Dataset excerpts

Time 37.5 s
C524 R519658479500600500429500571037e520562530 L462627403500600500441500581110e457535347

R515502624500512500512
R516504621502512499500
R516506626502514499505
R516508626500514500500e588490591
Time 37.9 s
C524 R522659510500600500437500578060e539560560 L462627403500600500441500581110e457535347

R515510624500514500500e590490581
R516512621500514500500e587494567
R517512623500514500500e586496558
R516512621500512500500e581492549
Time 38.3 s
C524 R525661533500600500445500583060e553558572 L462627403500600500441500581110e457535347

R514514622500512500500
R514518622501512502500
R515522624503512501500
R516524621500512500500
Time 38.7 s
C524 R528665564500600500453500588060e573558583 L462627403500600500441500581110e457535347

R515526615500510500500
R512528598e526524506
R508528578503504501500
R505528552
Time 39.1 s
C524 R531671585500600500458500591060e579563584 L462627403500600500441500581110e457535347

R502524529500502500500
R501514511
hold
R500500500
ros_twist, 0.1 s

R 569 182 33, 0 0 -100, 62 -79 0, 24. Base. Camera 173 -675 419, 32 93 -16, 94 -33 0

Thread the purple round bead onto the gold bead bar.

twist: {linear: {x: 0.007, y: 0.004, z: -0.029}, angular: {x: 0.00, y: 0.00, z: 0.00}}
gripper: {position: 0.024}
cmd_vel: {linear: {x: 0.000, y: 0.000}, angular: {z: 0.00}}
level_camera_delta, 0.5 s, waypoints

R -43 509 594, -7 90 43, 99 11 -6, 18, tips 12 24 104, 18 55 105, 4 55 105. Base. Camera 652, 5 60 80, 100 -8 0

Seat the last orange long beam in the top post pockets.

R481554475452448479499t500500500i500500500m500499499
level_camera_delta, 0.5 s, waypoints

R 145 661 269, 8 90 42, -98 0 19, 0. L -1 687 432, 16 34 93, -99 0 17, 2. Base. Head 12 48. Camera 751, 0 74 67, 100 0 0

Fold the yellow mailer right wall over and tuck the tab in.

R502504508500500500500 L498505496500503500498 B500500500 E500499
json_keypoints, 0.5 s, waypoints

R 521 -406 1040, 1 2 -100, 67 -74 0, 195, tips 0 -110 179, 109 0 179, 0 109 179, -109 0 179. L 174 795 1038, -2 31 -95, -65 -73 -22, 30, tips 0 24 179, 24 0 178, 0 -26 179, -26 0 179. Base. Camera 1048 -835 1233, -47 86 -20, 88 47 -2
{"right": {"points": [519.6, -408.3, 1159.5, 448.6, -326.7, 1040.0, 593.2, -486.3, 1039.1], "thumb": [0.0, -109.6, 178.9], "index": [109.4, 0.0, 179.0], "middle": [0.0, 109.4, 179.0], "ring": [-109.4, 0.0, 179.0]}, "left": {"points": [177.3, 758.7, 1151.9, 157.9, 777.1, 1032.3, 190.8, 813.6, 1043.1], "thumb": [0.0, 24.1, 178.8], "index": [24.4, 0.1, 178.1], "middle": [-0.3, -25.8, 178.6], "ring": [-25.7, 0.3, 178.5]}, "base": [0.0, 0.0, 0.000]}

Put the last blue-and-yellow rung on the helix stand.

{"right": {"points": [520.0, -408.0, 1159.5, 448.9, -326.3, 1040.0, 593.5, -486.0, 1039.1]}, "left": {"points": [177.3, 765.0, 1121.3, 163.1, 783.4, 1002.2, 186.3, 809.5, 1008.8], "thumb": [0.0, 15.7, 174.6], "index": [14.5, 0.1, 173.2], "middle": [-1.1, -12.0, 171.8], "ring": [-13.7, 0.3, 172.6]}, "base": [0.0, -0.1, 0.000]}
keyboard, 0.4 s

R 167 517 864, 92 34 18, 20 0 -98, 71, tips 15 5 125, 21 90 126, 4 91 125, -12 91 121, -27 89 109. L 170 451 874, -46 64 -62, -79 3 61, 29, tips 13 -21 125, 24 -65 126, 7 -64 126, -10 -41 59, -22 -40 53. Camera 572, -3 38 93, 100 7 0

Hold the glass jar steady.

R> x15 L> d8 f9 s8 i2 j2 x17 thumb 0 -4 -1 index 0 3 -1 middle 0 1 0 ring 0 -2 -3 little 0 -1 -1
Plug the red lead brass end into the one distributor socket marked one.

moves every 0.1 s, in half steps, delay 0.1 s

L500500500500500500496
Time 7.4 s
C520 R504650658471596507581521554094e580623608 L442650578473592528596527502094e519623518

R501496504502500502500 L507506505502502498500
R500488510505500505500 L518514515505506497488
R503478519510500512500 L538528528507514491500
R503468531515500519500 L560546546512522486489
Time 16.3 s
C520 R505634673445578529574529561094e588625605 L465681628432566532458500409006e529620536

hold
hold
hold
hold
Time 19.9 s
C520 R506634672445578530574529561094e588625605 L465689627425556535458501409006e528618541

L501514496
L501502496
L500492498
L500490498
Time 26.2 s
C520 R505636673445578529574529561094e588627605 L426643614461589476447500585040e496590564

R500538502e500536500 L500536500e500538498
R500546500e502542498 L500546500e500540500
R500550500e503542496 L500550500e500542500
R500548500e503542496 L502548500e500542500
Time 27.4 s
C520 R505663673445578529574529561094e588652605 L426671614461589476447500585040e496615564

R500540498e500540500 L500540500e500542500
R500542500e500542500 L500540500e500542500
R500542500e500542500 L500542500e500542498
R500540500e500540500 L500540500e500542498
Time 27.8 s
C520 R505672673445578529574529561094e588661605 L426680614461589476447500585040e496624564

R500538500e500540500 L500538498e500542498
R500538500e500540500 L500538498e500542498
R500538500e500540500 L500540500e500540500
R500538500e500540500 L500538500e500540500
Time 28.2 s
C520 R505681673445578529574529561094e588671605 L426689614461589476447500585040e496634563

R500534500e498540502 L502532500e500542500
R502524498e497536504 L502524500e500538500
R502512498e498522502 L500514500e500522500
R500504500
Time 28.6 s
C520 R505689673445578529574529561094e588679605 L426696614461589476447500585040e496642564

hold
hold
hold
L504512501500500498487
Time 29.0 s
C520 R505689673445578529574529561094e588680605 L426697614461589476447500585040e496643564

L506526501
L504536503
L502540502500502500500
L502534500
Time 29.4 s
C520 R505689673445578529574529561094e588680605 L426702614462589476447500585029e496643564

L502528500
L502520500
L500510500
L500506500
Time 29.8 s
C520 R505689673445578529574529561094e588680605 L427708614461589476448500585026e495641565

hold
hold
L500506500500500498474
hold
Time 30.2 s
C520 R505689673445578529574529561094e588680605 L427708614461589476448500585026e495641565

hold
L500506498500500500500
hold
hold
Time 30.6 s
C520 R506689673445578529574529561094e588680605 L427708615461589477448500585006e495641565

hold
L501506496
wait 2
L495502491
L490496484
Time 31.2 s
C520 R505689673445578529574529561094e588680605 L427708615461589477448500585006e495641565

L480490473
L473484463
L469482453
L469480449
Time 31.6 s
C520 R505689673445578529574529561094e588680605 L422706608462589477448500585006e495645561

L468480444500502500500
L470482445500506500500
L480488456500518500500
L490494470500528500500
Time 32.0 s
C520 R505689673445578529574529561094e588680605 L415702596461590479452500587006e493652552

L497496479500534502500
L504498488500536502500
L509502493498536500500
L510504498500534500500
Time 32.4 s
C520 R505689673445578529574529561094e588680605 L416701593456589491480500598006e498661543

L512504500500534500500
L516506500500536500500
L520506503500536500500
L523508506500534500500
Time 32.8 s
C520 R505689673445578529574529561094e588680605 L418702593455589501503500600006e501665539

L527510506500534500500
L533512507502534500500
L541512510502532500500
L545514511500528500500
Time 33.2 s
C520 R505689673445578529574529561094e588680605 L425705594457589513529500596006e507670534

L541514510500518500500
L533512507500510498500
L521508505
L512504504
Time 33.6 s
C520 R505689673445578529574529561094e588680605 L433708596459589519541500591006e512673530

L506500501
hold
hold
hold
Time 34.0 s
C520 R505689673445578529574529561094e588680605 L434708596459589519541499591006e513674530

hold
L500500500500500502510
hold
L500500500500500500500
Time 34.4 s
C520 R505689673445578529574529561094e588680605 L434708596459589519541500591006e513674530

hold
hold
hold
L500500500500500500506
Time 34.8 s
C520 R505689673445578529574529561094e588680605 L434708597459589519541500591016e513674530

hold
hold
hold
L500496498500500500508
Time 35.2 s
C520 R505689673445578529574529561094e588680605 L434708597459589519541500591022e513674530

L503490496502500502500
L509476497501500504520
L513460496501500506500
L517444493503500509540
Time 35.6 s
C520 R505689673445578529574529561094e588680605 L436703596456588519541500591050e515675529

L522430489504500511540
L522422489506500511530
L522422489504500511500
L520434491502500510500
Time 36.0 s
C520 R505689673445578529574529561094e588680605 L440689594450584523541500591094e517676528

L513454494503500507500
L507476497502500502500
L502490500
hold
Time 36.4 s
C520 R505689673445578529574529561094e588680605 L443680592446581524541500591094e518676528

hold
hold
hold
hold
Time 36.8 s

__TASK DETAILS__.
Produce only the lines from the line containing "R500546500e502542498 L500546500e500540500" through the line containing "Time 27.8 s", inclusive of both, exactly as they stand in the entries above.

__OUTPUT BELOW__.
R500546500e502542498 L500546500e500540500
R500550500e503542496 L500550500e500542500
R500548500e503542496 L502548500e500542500
Time 27.4 s
C520 R505663673445578529574529561094e588652605 L426671614461589476447500585040e496615564

R500540498e500540500 L500540500e500542500
R500542500e500542500 L500540500e500542500
R500542500e500542500 L500542500e500542498
R500540500e500540500 L500540500e500542498
Time 27.8 s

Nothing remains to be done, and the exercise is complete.